While these can only be crude estimates of total usage, it would be interesting to compare them against other options if such were readily available. It is worth examining fixed and floating VHDL constructs in some more detail, see [7].

Fixed Point. The fixed-point math packages are based on the VHDL 1076.3 NUMERIC_STD package. Two new data types “ufixed” (unsigned fixed point) and “sfixed” (signed fixed point) were created with generic definitions as follows:

    type ufixed is array (integer range <>) of std_logic;
    type sfixed is array (integer range <>) of std_logic;

Here is an example showing usage:

    use ieee.fixed_pkg.all;
    signal a, b : sfixed (7 downto -6);

The decimal point specified in parentheses requests a 14 bit wide value with 8 bits (7-0) to the left and 6 to the right of the decimal point. This package also defines 3 constants that are used to modify fixed-point arithmetic behavior:

    constant fixed_round : boolean := true; -- Round or truncate
    constant fixed_saturate : boolean := true -- saturate or wrap
    constant fixed_guard_bits : natural := 3; -- guard bits for rounding

The "guard_bits" default to "fixed_guard_bits" which defaults to 3, just as is used in standard floating point. Thus the additions to the standard language allow the designer to be much more precise and expressive about fixed point calculations. Nevertheless, when synthesized with an 18x18 MAC instantiated, a number of LUTs must also be used as well in order to turn a raw integer calculation into a proper fixed point calculation.

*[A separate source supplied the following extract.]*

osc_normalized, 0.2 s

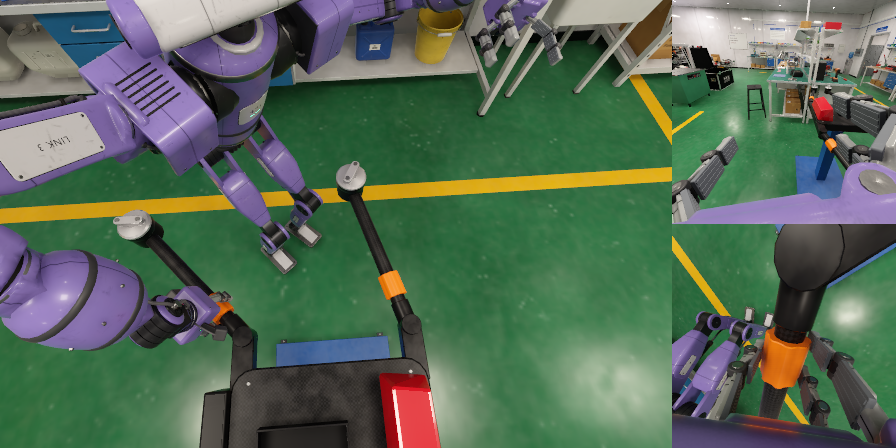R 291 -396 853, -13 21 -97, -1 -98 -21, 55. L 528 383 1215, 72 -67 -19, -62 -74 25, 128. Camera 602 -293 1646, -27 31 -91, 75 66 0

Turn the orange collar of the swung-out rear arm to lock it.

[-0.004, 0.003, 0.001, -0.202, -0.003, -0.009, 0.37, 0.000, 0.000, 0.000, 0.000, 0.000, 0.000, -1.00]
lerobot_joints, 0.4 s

Floating Point. IEEE 754 floating point support has also been added to the VHDL language together with extensions that allow modifications from its defaults. Here is the generic definition:

    package fphdl32_pkg is new IEEE.fphdl_pkg
    generic map (
    fp_fraction_width => 23; -- 23 bits of fraction
    fp_exponent_width => 8; -- exponent 8 bits
    fp_round_style => round_nearest; -- round nearest algorithm
    fp_denormalize => true; -- Turn on Denormalized numbers
    fp_check_error => true; -- Turn on NAN and overflow processing
    fp_guard_bits => 3); -- number of guard bits

The actual floating-point type is defined as follows:

    type fp is array (fp_exponent_width downto -fp_fraction_width) of STD_LOGIC;

Thus floating point formats with different bit widths from the standard ones can be chosen, together with options for round_style, denormalize, check_error and guard_bits.

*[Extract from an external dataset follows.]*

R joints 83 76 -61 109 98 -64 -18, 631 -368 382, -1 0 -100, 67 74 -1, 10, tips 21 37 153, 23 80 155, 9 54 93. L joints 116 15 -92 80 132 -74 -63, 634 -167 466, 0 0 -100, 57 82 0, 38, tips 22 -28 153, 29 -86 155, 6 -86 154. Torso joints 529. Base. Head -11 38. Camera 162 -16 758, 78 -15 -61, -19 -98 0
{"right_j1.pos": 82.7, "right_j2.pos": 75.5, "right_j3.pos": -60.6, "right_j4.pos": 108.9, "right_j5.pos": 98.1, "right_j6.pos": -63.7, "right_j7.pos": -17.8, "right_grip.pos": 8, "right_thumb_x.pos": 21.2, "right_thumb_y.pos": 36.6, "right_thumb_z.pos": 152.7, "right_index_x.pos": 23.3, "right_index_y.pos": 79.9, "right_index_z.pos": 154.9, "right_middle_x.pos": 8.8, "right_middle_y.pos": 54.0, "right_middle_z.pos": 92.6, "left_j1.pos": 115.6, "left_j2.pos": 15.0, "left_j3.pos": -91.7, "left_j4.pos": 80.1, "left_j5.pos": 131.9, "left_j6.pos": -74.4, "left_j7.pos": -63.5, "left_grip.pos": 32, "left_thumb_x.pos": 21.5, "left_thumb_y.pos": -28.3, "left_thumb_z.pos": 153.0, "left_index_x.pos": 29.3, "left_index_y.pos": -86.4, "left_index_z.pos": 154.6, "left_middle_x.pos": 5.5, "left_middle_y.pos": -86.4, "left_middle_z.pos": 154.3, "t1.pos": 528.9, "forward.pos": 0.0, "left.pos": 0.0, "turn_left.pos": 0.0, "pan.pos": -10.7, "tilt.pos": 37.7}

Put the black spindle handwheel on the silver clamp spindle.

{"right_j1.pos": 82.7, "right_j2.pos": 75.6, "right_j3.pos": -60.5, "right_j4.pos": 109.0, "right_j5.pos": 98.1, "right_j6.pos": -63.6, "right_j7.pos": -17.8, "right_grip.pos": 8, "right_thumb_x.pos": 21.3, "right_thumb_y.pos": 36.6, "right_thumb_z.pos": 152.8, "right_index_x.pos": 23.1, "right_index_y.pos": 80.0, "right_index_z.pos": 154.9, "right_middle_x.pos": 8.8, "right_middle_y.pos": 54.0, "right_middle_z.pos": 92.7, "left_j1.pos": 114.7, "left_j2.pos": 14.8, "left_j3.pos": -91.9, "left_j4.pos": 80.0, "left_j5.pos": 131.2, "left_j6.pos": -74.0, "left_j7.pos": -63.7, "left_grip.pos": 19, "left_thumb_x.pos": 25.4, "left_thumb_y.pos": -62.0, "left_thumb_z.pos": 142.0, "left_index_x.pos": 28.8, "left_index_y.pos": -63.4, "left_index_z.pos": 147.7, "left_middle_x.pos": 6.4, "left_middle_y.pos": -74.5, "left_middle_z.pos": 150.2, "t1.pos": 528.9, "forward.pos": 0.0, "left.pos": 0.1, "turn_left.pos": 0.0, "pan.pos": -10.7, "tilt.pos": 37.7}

Previous Proposals for New Formats
The GPU and VHDL-enabled extensions have not addressed issues like numeric precision and standardization, so let us examine some other proposed solutions for simplified computational formats:

    1. Binary16. In IEEE 754-2008 a 16-bit floating point format (also called half precision) is specified. It was created by Industrial Light & Magic (ILM) to handle large image dynamic ranges without the memory cost of single precision format, but was not intended for computation. Its format uses 1 sign bit, 5 bits of biased exponent and 10 bits of ones complement significand with implicit leading bit. It is used in several computer graphic standards including OpenGL, Cg, and D3DX with texture hardware support in GPUs. Binary16 has been analyzed in [1] for use in DSP computations. As can be expected for such a short mantissa, its numerical performance is poor.
    2. Tapered floating point. In standard floating point, exponents occupy the same space regardless of their value. Tapered floating point, described in [3], attempts to distribute the storage between the exponent and mantissa. The G, S and W fields are shown in Figure 4. The G field stores the width of the exponent within the W field, which has both exponent E and ones complement mantissa M; the sign bit lies in between.

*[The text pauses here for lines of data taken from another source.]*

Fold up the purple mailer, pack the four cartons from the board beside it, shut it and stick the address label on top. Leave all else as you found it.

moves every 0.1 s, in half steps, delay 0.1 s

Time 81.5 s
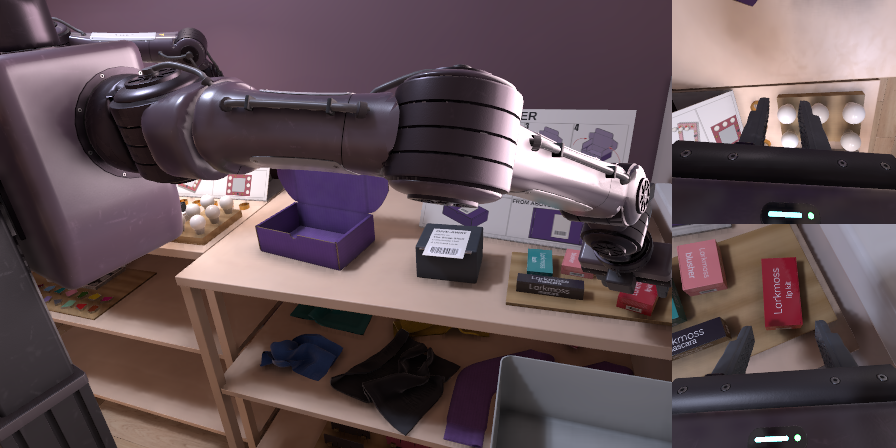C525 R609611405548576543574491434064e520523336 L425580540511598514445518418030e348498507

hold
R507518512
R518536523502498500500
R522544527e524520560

Figure 4. Tapered floating point format.

To encode both G and the exponent, a systematic packing algorithm similar to Huffman coding is used as shown in Table 1. This packing distributes numbers so that wider mantissas are possible for numbers near one in magnitude and narrower when they are both smaller and larger.

Its main disadvantage is that the G field is always present, reducing the number of bits available to the mantissa.


Table 1. Exponent packing for tapered floating point.

    3. 16 bit fractional. In [1], Richey and Saiedian proposed a 16 bit fractional format for low power 16 bit DSPs using two exponent fields as shown in Figure 5.

Figure 5. Richey and Saiedian 16 bit fractional format.

With only 16 bits, fixed point can have inadequate dynamic range and noise performance , with no FPU available either. The proposed solution has a variable size ones complement mantissa with the widest mantissas at the top of the range, falling off gradually to the narrowest mantissa at the bottom of the range. The encoding of the “exponent” uses dual fields at both ends of the number. Table 2 shows the first set of numeric ranges as proposed in [1] for use in DSP applications (they propose another set of ranges as well that fit within a 32 bit fractional word). Their paper showed a large improvement in numeric accuracy over the Binary16 floating point format.

The main disadvantages to this approach are that it is one-sided (only non-positive exponents), although that could be fixed with a different exponent assignment, and it is inefficient with bit usage as the exponents get further away from zero.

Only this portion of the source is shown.